The bin packing problem (BPP) is an NP-Complete Problem. The problem can be described as there are $N=\{1,2,{\cdots},n\}$ which is a set of item indices and $L=\{s1,s2,{\cdots},sn\}$ be a set of item sizes sj, where $0<sj{\leq}1$, ${\forall}j{\in}N$. The objective is to minimize the number of bins used for packing items in N into a bin such that the total size of items in a bin does not exceed the bin capacity. Assume that the bins have capacity equal to one. In the past, many researchers put on effort to find the heuristic algorithms instead of solving the problem to optimality.

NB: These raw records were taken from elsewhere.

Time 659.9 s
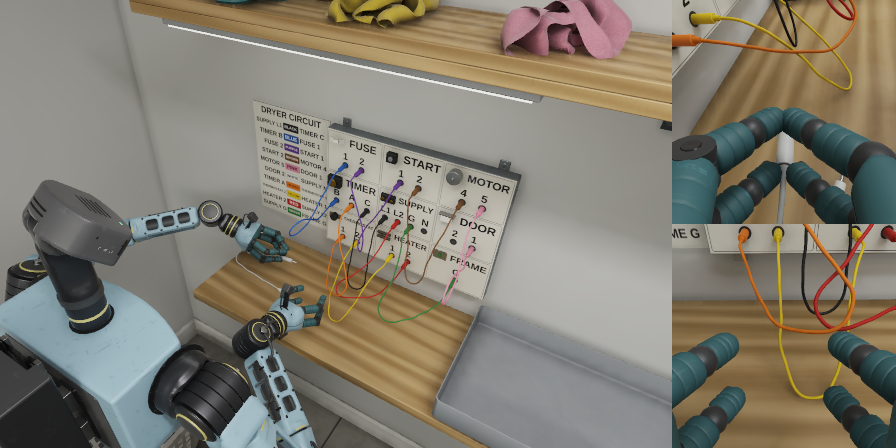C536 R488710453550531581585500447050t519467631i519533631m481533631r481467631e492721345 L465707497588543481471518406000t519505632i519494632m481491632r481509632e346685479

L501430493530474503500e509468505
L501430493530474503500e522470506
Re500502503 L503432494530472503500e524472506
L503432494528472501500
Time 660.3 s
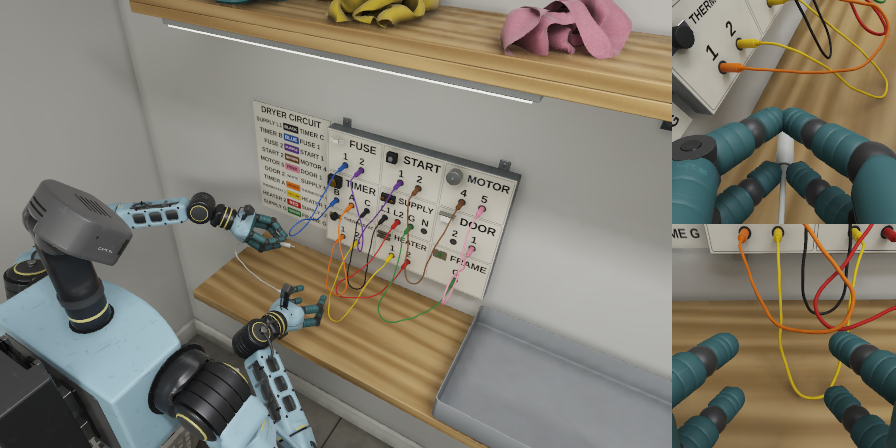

Then, the quality of solution may be measured by the asymptotic worst-case ratio or the average-case ratio. The First Fit Decreasing (FFD) is one of the algorithms that its asymptotic worst-case ratio equals to 11/9. Many researchers prove the asymptotic worst-case ratio by using the weighting function and the proof is in a lengthy format. In this study, we found an easier way to prove that the asymptotic worst-case ratio of the First Fit Decreasing (FFD) is not more than 11/9. The proof comes from two ideas which are the occupied space in a bin is more than the size of the item and the occupied space in the optimal solution is less than occupied space in the FFD solution. The occupied space is later called the weighting function. The objective is to determine the maximum occupied space of the heuristics by using integer programming. The maximum value is the key to the asymptotic worst-case ratio.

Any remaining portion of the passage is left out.